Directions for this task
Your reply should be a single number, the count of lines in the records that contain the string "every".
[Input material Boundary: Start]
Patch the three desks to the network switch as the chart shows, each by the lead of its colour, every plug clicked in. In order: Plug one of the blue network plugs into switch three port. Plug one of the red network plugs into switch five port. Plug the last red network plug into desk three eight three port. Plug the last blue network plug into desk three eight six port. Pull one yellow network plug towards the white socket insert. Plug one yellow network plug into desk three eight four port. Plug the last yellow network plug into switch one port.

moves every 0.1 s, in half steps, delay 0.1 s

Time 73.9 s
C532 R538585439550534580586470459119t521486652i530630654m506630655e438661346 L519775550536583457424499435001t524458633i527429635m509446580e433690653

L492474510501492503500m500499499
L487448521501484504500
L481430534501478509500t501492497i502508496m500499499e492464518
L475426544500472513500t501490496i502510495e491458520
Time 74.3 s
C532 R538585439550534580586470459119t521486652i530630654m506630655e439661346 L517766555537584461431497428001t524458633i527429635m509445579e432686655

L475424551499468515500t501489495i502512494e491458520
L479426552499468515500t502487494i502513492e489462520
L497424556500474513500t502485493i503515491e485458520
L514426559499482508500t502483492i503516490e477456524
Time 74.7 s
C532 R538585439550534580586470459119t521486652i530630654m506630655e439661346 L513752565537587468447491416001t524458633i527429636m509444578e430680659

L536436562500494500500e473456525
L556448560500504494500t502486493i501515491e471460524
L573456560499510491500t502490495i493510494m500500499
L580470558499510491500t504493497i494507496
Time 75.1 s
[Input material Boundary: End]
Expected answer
2